たとえば、「部長は社長の信頼を笠に着て、みんなに無理なお願いをしている」や「生徒会長の立場を笠に着て、他のクラスの人に命令をしている」という使い方があります。
反知性主義は嫌いだが、学歴肩書を笠に着るだけで手を動かさない奴も嫌い。
— 鯖缶トマト (@saba10ma10) April 28, 2025
ちゃんと動ける人、物を作れる人はそれだけでも尊敬。
威を借りるってどんな言葉?
「威を借りる」は、「虎の威を借る狐」ということわざでよく知られている言葉です。意味は、「自分には力がないのに、強い人の力を頼りにして、他の人を威嚇したり威張ったりすること」です。
たとえば、自分よりも強い人がいるときに、その人の名前や立場を出して「私はあの人の味方だぞ」とアピールして、他の人を脅したり、自分の言うことを聞かせようとするときに使います。
「威を借りる」も「笠を着る」も、どちらも「他人の力を利用して威張る」という意味でとても似ています。

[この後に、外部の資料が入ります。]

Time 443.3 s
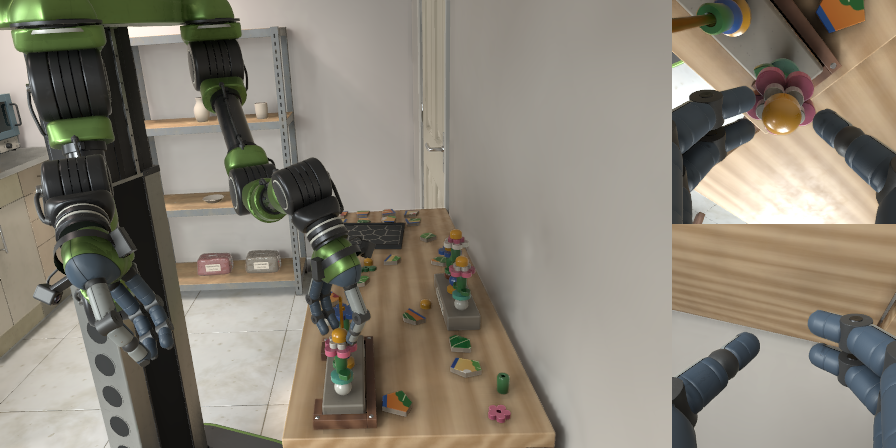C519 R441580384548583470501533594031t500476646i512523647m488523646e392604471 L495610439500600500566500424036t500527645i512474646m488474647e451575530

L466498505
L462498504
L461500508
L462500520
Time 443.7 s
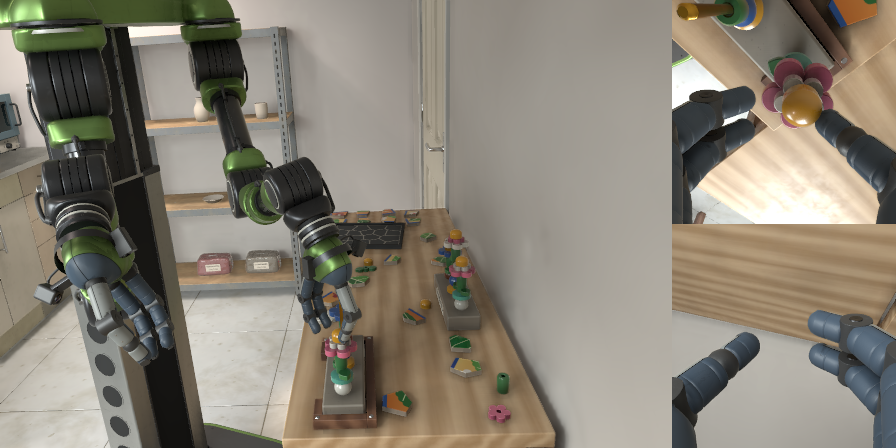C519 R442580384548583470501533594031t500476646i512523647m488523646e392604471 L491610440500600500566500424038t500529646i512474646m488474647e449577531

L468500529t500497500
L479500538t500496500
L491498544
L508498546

でも、「威を借りる」の方が知っている人が多く、よく使われる言葉です。
例文を挙げると、「彼は上司の威を借りて、みんなに強く出ている」や「虎の威を借る狐のように、自分の力ではないのに偉そうにしている」という使い方があります。
語源や由来を知ろう
「笠を着る」の「笠」は、昔の人が雨や日差しから身を守るために使っていた帽子のようなものです。この「笠」を身にまとうことで、自分自身の力ではなく、他の人の権力や立場に守られているイメージが生まれました。だから、「笠を着る」という言葉ができたのです。

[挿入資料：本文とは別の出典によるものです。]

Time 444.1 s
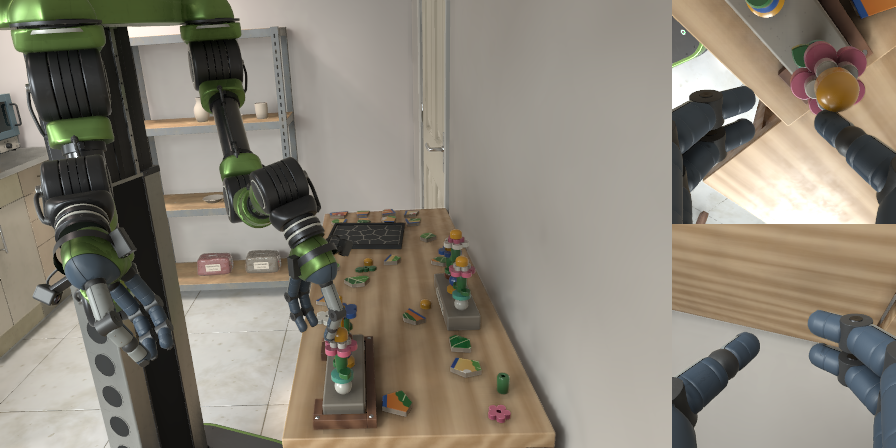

一方、「威を借りる」は中国の昔話「虎の威を借る狐」が由来です。狐は虎よりも弱いのに、虎の後ろにいることで他の動物たちに怖がられて、自分が強いフリをしたというお話です。この話から、「威を借りる」ということわざが生まれました。
阪神ファンがオリファンに不人気球団どうとか煽ってるけど、人気なのは阪神球団様で、オマエが人気者ではないよ?虎の威を借りるなよ。
— エブリデイ頭上から猫 (@SACHIYAtakatuki) June 15, 2025
実際の体験談
私も会社で「笠を着る」人を見たことがあります。ある先輩は、部長との仲が良いことを自慢して、他の人に無理な仕事を押し付けていました。本当はその先輩自身に大きな権限があるわけではなく、部長の信頼を利用しているだけでした。みんなも「また部長の名前を出してるな」とイヤな気持ちになっていました。

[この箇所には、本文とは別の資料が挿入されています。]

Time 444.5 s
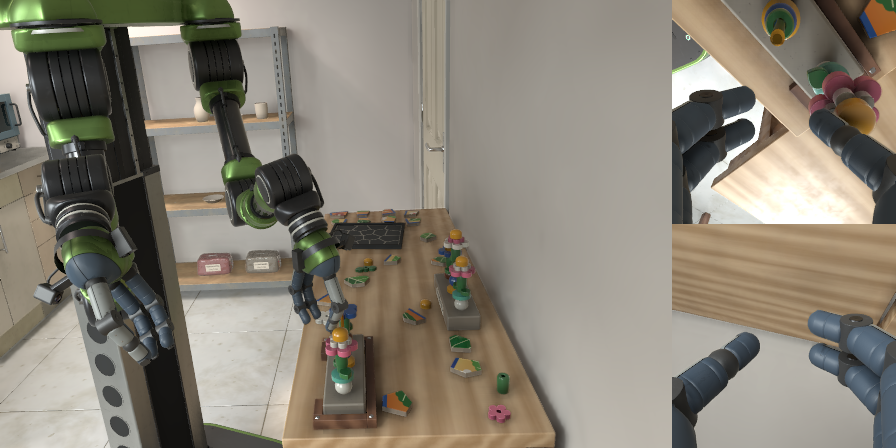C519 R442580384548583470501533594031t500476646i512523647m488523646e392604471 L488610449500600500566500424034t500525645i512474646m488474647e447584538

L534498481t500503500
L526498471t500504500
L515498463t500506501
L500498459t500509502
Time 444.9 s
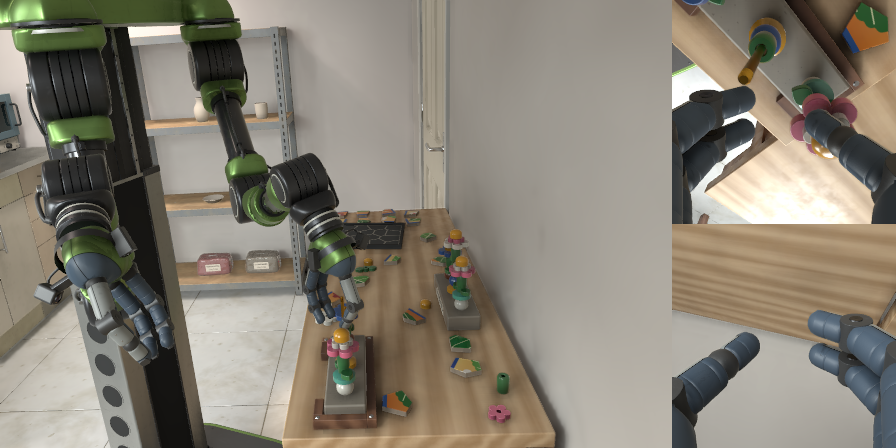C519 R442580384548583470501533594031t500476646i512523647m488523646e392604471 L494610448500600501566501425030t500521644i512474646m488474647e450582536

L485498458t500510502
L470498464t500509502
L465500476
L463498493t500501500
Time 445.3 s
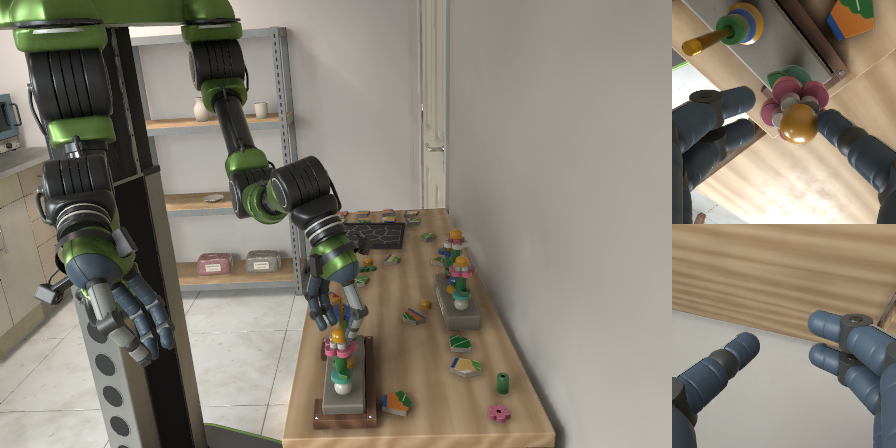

また、学生時代には「威を借りる」人もいました。生徒会長の友達が、生徒会長の名前を使って他の生徒に命令したり、偉そうにしていたことがありました。本当はその友達自身は何も権限を持っていないのに、生徒会長の立場を利用して威張っていたのです。
どちらも「自分の力じゃなくて、他の人の力を利用して偉そうにする」という点では同じですが、使う場面やニュアンスが少し違うと感じました。
使い分けをマスターしよう
「笠を着る」と「威を借りる」は、どちらも他人の力を利用して威張ることを表しますが、使い分けはこんな感じです。
「笠を着る」は、自分の立場や権限、または他の人の権力や地位を利用して威張ることを指します。自分の力ではなく、誰かの力を借りているというニュアンスが強いです。批判的な意味で使われることが多いです。
「威を借りる」は、強い人の力を頼りにして威張ることを指します。ことわざ「虎の威を借る狐」で有名で、一般的に「威を借りる」の方がよく知られています。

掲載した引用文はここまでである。